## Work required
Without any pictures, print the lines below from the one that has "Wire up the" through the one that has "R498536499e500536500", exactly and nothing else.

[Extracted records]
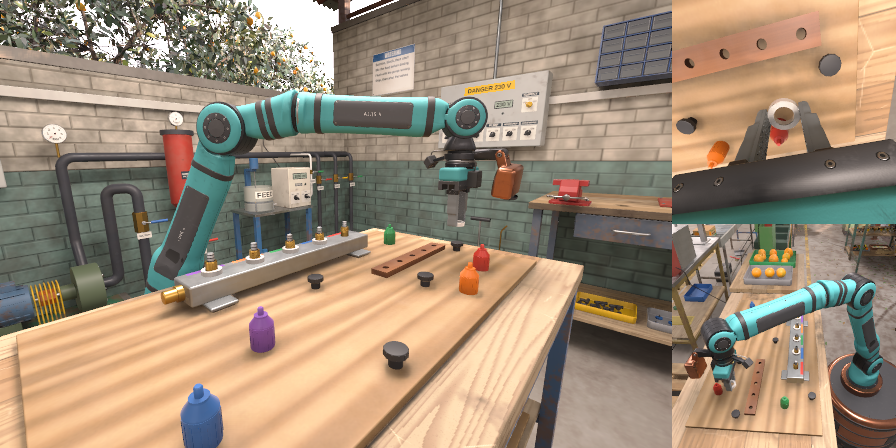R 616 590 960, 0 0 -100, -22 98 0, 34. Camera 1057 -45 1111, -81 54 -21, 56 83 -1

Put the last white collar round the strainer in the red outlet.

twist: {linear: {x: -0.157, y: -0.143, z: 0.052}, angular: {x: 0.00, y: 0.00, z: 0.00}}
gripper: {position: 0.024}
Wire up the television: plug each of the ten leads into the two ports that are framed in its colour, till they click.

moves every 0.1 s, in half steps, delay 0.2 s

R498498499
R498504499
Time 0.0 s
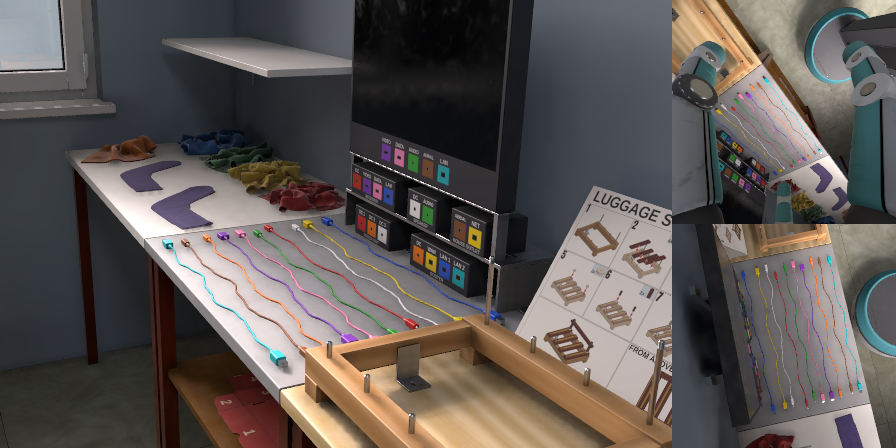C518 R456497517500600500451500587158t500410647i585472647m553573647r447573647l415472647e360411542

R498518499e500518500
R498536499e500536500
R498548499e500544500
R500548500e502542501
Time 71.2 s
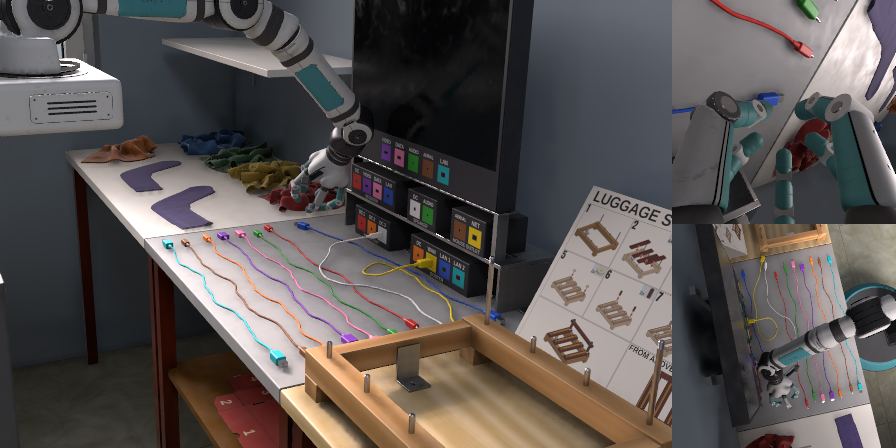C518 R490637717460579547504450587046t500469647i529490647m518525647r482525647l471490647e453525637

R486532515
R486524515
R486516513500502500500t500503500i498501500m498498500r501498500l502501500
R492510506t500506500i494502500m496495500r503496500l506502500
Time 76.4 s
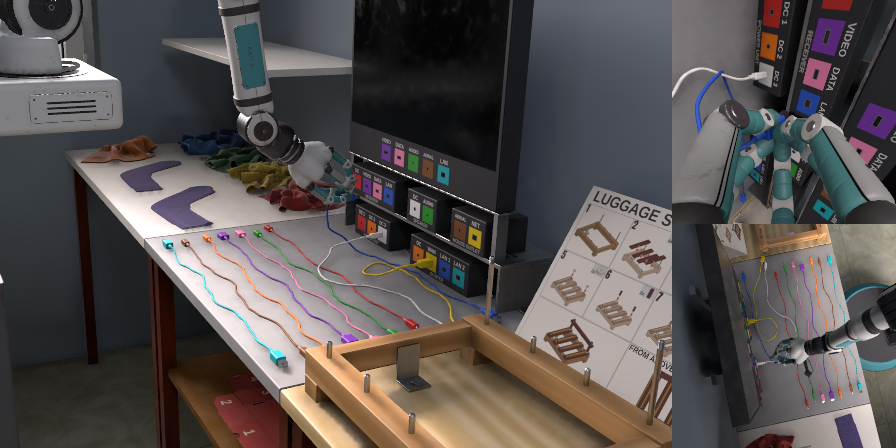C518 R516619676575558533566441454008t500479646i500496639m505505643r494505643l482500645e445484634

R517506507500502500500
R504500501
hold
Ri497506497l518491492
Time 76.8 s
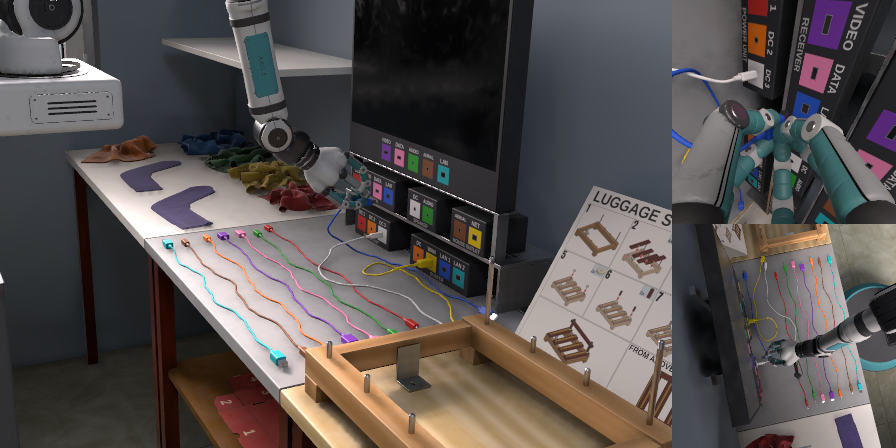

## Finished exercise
Wire up the television: plug each of the ten leads into the two ports that are framed in its colour, till they click.

moves every 0.1 s, in half steps, delay 0.2 s

R498498499
R498504499
Time 0.0 s
C518 R456497517500600500451500587158t500410647i585472647m553573647r447573647l415472647e360411542

R498518499e500518500
R498536499e500536500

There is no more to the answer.